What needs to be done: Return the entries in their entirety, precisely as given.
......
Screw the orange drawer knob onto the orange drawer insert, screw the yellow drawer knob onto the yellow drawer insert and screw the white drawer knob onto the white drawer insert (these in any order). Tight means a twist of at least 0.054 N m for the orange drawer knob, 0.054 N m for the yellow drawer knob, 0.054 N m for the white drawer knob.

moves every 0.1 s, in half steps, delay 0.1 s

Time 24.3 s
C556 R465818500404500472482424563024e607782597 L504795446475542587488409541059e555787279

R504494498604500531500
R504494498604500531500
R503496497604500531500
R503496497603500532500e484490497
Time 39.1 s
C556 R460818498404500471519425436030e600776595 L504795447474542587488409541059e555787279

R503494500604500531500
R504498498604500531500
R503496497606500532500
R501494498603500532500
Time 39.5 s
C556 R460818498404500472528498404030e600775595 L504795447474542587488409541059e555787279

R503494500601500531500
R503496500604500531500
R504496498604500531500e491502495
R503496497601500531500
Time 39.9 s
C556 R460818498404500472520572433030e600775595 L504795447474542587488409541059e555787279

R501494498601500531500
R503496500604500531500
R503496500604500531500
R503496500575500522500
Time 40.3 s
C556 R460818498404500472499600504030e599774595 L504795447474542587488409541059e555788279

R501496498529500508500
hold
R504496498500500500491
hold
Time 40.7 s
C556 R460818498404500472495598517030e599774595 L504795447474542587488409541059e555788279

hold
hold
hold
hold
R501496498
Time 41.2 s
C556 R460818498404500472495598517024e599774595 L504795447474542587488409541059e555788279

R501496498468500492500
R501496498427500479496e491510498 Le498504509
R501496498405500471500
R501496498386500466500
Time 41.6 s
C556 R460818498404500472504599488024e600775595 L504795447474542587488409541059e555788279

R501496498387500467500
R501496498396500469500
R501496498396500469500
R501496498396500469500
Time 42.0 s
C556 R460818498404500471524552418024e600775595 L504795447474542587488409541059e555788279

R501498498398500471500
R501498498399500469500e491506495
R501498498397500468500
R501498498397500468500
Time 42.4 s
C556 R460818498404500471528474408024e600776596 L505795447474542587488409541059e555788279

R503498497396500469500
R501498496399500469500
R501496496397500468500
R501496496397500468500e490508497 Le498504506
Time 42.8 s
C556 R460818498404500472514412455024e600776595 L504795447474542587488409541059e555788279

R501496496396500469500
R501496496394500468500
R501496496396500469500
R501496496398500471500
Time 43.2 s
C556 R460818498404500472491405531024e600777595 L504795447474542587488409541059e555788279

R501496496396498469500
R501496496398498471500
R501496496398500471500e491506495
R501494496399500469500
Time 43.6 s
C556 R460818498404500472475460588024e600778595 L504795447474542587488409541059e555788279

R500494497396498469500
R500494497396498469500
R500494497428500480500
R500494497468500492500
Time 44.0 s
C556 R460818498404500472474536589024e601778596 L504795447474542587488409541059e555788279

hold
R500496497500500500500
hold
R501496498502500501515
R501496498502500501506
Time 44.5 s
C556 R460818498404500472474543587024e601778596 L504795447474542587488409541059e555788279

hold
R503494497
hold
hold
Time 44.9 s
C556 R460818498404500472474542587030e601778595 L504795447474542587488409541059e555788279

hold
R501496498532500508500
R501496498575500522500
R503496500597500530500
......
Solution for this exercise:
Screw the orange drawer knob onto the orange drawer insert, screw the yellow drawer knob onto the yellow drawer insert and screw the white drawer knob onto the white drawer insert (these in any order). Tight means a twist of at least 0.054 N m for the orange drawer knob, 0.054 N m for the yellow drawer knob, 0.054 N m for the white drawer knob.

moves every 0.1 s, in half steps, delay 0.1 s

Time 24.3 s
C556 R465818500404500472482424563024e607782597 L504795446475542587488409541059e555787279

R504494498604500531500
R504494498604500531500
R503496497604500531500
R503496497603500532500e484490497
Time 39.1 s
C556 R460818498404500471519425436030e600776595 L504795447474542587488409541059e555787279

R503494500604500531500
R504498498604500531500
R503496497606500532500
R501494498603500532500
Time 39.5 s
C556 R460818498404500472528498404030e600775595 L504795447474542587488409541059e555787279

R503494500601500531500
R503496500604500531500
R504496498604500531500e491502495
R503496497601500531500
Time 39.9 s
C556 R460818498404500472520572433030e600775595 L504795447474542587488409541059e555787279

R501494498601500531500
R503496500604500531500
R503496500604500531500
R503496500575500522500
Time 40.3 s
C556 R460818498404500472499600504030e599774595 L504795447474542587488409541059e555788279

R501496498529500508500
hold
R504496498500500500491
hold
Time 40.7 s
C556 R460818498404500472495598517030e599774595 L504795447474542587488409541059e555788279

hold
hold
hold
hold
R501496498
Time 41.2 s
C556 R460818498404500472495598517024e599774595 L504795447474542587488409541059e555788279

R501496498468500492500
R501496498427500479496e491510498 Le498504509
R501496498405500471500
R501496498386500466500
Time 41.6 s
C556 R460818498404500472504599488024e600775595 L504795447474542587488409541059e555788279

R501496498387500467500
R501496498396500469500
R501496498396500469500
R501496498396500469500
Time 42.0 s
C556 R460818498404500471524552418024e600775595 L504795447474542587488409541059e555788279

R501498498398500471500
R501498498399500469500e491506495
R501498498397500468500
R501498498397500468500
Time 42.4 s
C556 R460818498404500471528474408024e600776596 L505795447474542587488409541059e555788279

R503498497396500469500
R501498496399500469500
R501496496397500468500
R501496496397500468500e490508497 Le498504506
Time 42.8 s
C556 R460818498404500472514412455024e600776595 L504795447474542587488409541059e555788279

R501496496396500469500
R501496496394500468500
R501496496396500469500
R501496496398500471500
Time 43.2 s
C556 R460818498404500472491405531024e600777595 L504795447474542587488409541059e555788279

R501496496396498469500
R501496496398498471500
R501496496398500471500e491506495
R501494496399500469500
Time 43.6 s
C556 R460818498404500472475460588024e600778595 L504795447474542587488409541059e555788279

R500494497396498469500
R500494497396498469500
R500494497428500480500
R500494497468500492500
Time 44.0 s
C556 R460818498404500472474536589024e601778596 L504795447474542587488409541059e555788279

hold
R500496497500500500500
hold
R501496498502500501515
R501496498502500501506
Time 44.5 s
C556 R460818498404500472474543587024e601778596 L504795447474542587488409541059e555788279

hold
R503494497
hold
hold
Time 44.9 s
C556 R460818498404500472474542587030e601778595 L504795447474542587488409541059e555788279

hold
R501496498532500508500
R501496498575500522500
R503496500597500530500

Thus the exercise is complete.